The more I delved into the topic of change, the more I understand why I cannot find the love that I dreamed of. Yesterday, when writing about the outburst, I have listed down the 3 factors that goes in round: Logics, Accusations, Righteousness.
I realize the accusations part, the blaming part is actually the thing that belongs to me. All the “wrong” that I listed the others have done, is actually the things that I have done wrong, that I dislike about myself. It’s just a projection of my shadow self, the thing that belongs to me but I was a coward to admit that I have all these dark side. I told Camel that ” Long term commitment của anh không phải là với em”, that is me talking to myself, angry at myself that I can’t be brave enough to consider a long term commitment with him. That day, at the airport, I was mad, I was angry, I exploded 🤯 and hurt everything in the way, I talked non-stop and repeatedly. It wasn’t for him, I wasn’t mad at him, I was mad at myself, I wanted to hurt myself. It sounds very contradictory but this realization makes the most sense to me. On that morning, I wrote down 5 points that I wanted to talk, and it was just purely for me, I was yelling at myself, was disappointed at myself for not being able to do the thing I expect myself to do. I brought the note with me to the airport, yelling all the things that I wrote and left for another city. I still kept the note with me, and to be honest with you, I just opened it again and read it, even I cannot read it myself. As I was reading it, it felt like a million arrows are flying in the form of words coming to my eyes. Oh gosh, how cruel, how childish I was. 🤦♀️, like a child who’s crying for the moon while hitting his parents . I played God, and I judged the other blindly, like I have all the rights in this world. I would have paste the 5 points that I jot down, but that’s for another note.
All of this brings to my conclusion that I did not love myself. Despite the fact that I kept saying that I love myself, I spoil myself, I let me do the thing I like to do, I’m unstoppable and invincible. The truth is the exact opposite.
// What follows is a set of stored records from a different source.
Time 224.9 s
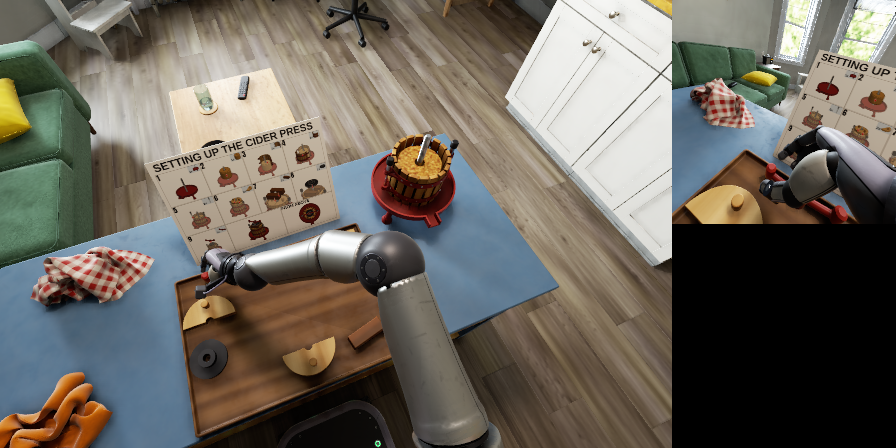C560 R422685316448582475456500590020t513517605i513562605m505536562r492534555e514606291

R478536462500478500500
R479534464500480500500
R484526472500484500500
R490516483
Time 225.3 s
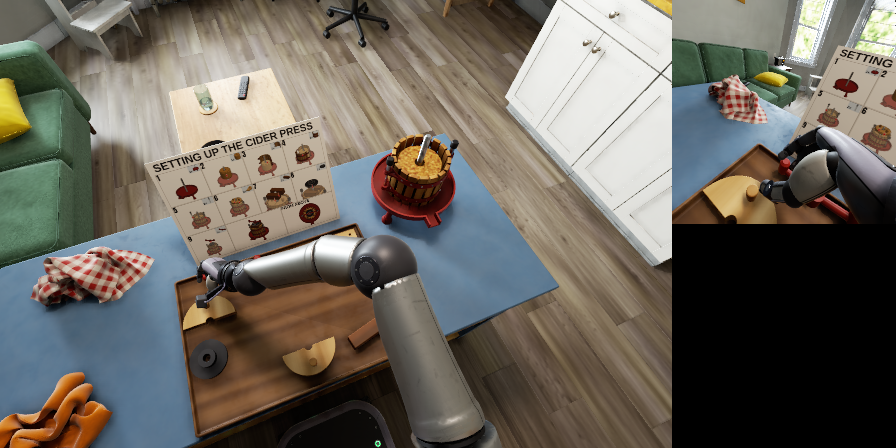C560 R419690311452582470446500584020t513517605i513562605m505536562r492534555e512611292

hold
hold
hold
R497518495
We can actually find the evidence right here on this note, of how much I have changed. This is the note I wrote exactly 1 year ago “ X Mas” and the most recent note I wrote about Christmas . I put the notes side by side and read it through to see how much I have changed.
The version of me 1 year ago is self-sabotaging, all I want to talk about is death, self destruction, and disappearance. I worked myself to exhaustion every single day, on top of that I also exercise just to prove that I also take care of myself. It seems like I want to take the attention by hurting myself continuously. You know like the savior type? like Jesus, I hurt myself, therefore you should worship me, and pay attention to me. Obviously, my conscious mind is not aware of this “sacrificing theme”, the culprit is my unconscious mind. Like there’s dark hairy hands behind my back and navigating my life like a puppet.
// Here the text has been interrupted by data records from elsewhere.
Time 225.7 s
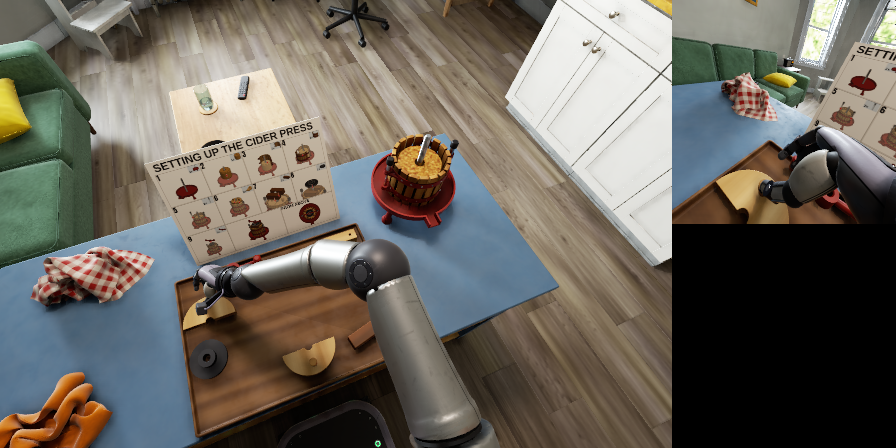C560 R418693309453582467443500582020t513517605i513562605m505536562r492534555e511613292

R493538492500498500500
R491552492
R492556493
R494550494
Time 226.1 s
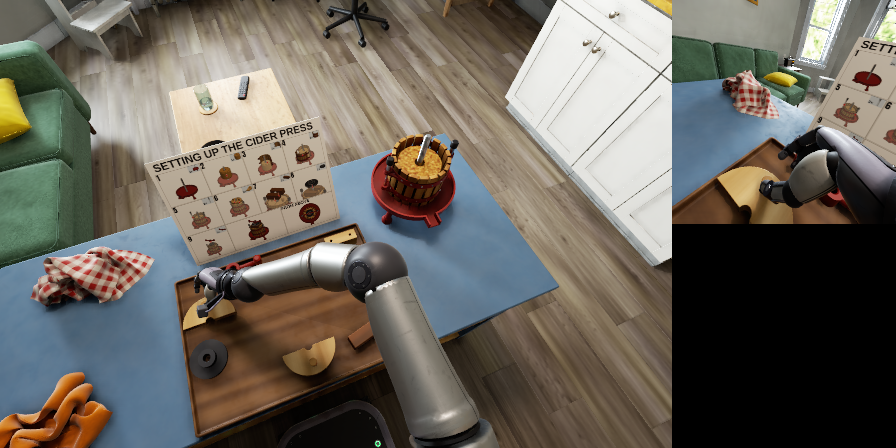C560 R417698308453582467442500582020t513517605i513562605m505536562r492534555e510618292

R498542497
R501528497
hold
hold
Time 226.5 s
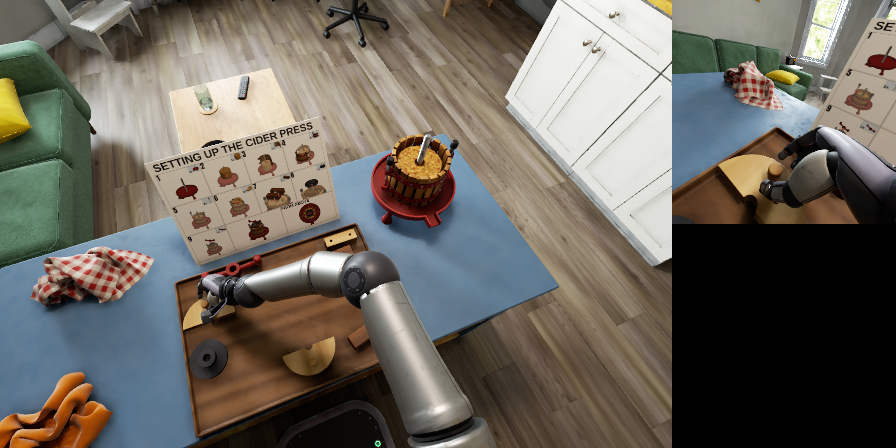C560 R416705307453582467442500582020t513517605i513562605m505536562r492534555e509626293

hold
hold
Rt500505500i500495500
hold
This year, through the note, I can see the significant change in loving self. The change is slow, but steady. I’ve been going through my notes since last year and found that my language has changed. It seems like my heart – my Aria has been softer, and more open to love. Instead of writing about “wanting to vanish into thin air” , I wrote about how I have been trying to take care of myself, creating an environment that I love to come back. I developed healthy addiction, you know exercising and writing now is my addiction, like I have to do it, there’s a certain satisfaction that goes through my vein when I finished the task of the day. It’s no longer a drag, but an enjoyment. It’s where my mind and my body flourish, shape into beautiful thing.
I cannot say that I’m an aware being, but I’m pretty sure I am now more aware than last year. It’s a long journey, but I know I am in the right track, I felt more alive than ever. I felt my heart is stronger everyday, not stronger in the sense of armors, but stronger as in more resilient, loving and caring.
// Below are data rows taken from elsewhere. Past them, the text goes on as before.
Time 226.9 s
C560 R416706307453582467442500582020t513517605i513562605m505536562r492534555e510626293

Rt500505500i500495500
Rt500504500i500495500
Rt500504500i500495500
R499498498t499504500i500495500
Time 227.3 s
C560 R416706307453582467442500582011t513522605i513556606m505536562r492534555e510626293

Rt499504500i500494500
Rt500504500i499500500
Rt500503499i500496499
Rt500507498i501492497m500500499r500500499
I know how to love myself, and I’m no longer afraid to love and be loved.
I guess that’s the most important change that I’ve realize so far.
3. Be my own protector : or to be precise, responsible for my emotions.
You’d probably know the importance of my father over my life, the shadow, the father complex that he has left onto me is remarkable. One of the other important thing that I didn’t realize up until now is He was my protector. I trusted him with the responsibility to protect me, take care of my well beings, and to be responsible for my emotions. And then he left, just like that, without a word. He did not keep his word to me and I was angry at him for that.
So I never let him go, I never let the man rest in peace. I carried to live on but acted and talked about him as if he’s still alive, that he’s still teaching me how to live and still protecting me from harm. I hold on to the imagination, I forced the responsibility onto something unreal.
Subsequently, I also couldn’t let my mother goes, even though I move out of the house for a year already but she didn’t leave my mind. I twist and turn, thinking whether I should make peace or not. Should I come to visit her or not, should I do this should I do that, I never had the peace even though I know that my life right at this moment is beautiful and in the best shape it could be. It’s not perfect, but it’s my personal best.
Camel, notwithstanding, was also one of the victim in this vicious circle, without my father’s present, I charged Camel with the responsibility for my well beings, for my emotions. Well, not directly, but I guess it was with hope.
Until something change couple months ago, I’m not so sure how I overcome it. It wasn’t an exact moment, the change was so minor and so gradual that I didn’t realize it till one day I realize that my father no longer exist in my story. I guess the one dream that marked the end was when I dreamed that he’s dead. There are 2 things that happened, this is the first time that in my dream my father is dead, like my unconscious has accepted that he’s dead. The other thing is ever since that dream, I never dreamed about him ever again where as, before he’s constantly visit me every week.
By letting go of my father, I also let my mother go, and subsequently release Camel from the responsibility of my emotions. I remember Camel once told me that I wrote in my blog about having him is my happiness, or something that is similar and he’s really against that idea. I couldn’t understand that until now, how heavy, and how hard the task was and why he’s refusing to take that responsibility. I think that I was being unfair, childish, and irresponsible. In a way, I acted exactly like my mother once were and then more, I charged it with all the theories and knowledge that I’ve read to prove that I’m right.
What has change : By slowly learning how to love myself, how to take care of myself in a more mature way, I also learn to protect myself, to be my own protector. I learn to be responsible for my emotions and not dumping it on the others like I used to do. What I had told Camel, that I love him, I really wish to have him close, to build a future with him is true. But the other part, if he decided to move forward, I will also be okay with it. It’s truly from the bottom of my heart. That he does not need to worry about me, move forward with his life, and I will also move forward. I know that I will be sad if he left, but I will embrace the sadness, after all, it’s my luck to have found a one great love and be sad about it.
For this change, I believe that history will not repeat itself. That if we do meet, and still have a lot of feelings for each other, I believe we will have a different results. For I have changed, I have grown, I have bloomed, and my heart is ready to sing the love song of my life.